It’s my annual “Taxes from A to Z” series! If you’re wondering whether you can claim home office expenses or whether to deduct a capital loss, you won’t want to miss a single letter.
B is for Bonus.
A bonus is typically money or equivalent that you get in addition to your usual compensation. But because we call it something different, taxpayers assume that it is treated differently. That’s not necessarily the case. Here’s what you need to know.
If you receive a bonus or award from your employer – no matter how it’s paid out (cash, car or Bitcoin) – you must report it as income in the year that it’s received unless it’s specifically excluded (like some stock options). If, however, your employer promises to pay you a bonus in the future, you don’t have to report it until it’s made available to you, even if it’s in writing or otherwise spelled out. That includes a fixed promise to pay you a certain amount over time.

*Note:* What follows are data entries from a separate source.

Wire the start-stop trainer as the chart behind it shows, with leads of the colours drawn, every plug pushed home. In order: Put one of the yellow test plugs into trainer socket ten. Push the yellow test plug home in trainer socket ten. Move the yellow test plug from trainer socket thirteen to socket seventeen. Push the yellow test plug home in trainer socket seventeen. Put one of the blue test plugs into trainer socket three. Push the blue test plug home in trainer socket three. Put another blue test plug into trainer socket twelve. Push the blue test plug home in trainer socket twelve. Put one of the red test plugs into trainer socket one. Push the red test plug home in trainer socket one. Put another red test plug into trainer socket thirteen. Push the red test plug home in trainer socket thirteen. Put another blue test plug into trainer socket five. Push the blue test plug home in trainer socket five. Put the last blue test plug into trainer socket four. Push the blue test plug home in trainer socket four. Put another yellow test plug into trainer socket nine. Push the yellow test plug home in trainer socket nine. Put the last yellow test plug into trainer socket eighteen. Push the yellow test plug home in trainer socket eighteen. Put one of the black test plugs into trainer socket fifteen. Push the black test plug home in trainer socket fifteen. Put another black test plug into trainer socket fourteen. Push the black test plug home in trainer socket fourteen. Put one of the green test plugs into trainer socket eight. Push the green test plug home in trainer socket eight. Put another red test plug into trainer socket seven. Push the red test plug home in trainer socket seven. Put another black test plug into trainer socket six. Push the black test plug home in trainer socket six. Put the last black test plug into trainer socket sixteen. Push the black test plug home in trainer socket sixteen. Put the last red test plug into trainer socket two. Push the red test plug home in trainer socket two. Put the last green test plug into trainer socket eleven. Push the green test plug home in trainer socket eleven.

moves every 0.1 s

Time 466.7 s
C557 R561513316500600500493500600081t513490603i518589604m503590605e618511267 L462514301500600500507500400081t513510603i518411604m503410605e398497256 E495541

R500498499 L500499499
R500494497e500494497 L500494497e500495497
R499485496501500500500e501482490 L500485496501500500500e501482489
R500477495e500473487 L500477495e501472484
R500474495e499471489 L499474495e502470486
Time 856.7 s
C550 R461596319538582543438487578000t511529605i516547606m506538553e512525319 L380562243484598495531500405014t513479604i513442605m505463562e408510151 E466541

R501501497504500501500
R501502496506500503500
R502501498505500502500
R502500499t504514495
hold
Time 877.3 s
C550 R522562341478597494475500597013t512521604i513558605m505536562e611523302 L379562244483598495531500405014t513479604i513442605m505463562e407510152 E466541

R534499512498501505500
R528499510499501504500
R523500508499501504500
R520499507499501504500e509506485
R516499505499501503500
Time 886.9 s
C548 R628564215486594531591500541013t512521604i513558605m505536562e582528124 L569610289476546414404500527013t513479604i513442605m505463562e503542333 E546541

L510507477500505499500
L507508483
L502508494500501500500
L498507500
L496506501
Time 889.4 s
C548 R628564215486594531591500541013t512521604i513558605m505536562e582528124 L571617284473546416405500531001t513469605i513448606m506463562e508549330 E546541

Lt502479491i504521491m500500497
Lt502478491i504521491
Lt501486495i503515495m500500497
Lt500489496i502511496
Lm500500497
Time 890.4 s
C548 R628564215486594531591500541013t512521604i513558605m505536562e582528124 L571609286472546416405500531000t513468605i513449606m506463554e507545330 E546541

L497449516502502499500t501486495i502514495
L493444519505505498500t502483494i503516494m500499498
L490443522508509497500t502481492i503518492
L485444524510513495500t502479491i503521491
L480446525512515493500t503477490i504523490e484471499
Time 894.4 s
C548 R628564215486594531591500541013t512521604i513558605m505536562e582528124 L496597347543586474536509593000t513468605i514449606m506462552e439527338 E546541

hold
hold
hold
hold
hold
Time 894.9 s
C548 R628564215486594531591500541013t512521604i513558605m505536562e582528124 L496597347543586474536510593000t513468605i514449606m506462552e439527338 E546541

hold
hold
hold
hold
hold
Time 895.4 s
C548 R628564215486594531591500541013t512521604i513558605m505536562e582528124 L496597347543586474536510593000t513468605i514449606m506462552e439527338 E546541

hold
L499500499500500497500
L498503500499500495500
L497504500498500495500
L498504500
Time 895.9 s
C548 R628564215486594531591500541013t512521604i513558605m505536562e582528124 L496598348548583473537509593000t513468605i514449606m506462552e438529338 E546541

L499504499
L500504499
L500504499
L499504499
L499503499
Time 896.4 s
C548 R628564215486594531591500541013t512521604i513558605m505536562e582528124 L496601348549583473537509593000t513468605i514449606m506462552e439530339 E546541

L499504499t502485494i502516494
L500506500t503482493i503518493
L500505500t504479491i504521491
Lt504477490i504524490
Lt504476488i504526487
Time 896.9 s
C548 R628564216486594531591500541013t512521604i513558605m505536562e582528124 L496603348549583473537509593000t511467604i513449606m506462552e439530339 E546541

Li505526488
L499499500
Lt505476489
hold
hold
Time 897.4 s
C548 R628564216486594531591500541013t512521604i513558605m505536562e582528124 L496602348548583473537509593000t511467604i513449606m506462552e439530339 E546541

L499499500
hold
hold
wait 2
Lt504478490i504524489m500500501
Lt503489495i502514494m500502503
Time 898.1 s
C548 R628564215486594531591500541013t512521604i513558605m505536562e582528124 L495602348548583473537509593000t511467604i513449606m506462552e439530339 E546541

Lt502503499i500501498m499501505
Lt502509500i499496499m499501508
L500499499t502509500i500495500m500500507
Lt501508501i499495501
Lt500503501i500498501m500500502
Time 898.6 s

If you’re an employee, that income will most likely show up with the rest of your compensation in box 1. That’s because it’s taxed the same. There’s no surtax on bonuses for most folks, despite what you’ve heard around the water cooler. A bonus could push you into a higher tax bracket but remember that we have a progressive income tax so the higher tax rate would only apply to the amount over the bracket threshold (for a quick refresher on progressive rates, click here).
Here’s where it gets complicated. When you are paid, whether it’s regular pay or a bonus, your employer is required to withhold federal income tax. That’s no surprise. But the Internal Revenue Service (IRS) may consider your bonus as “supplemental wages” for purposes of withholding. If that happens, the amount of withholding may be at a higher rate than your regular income tax bracket.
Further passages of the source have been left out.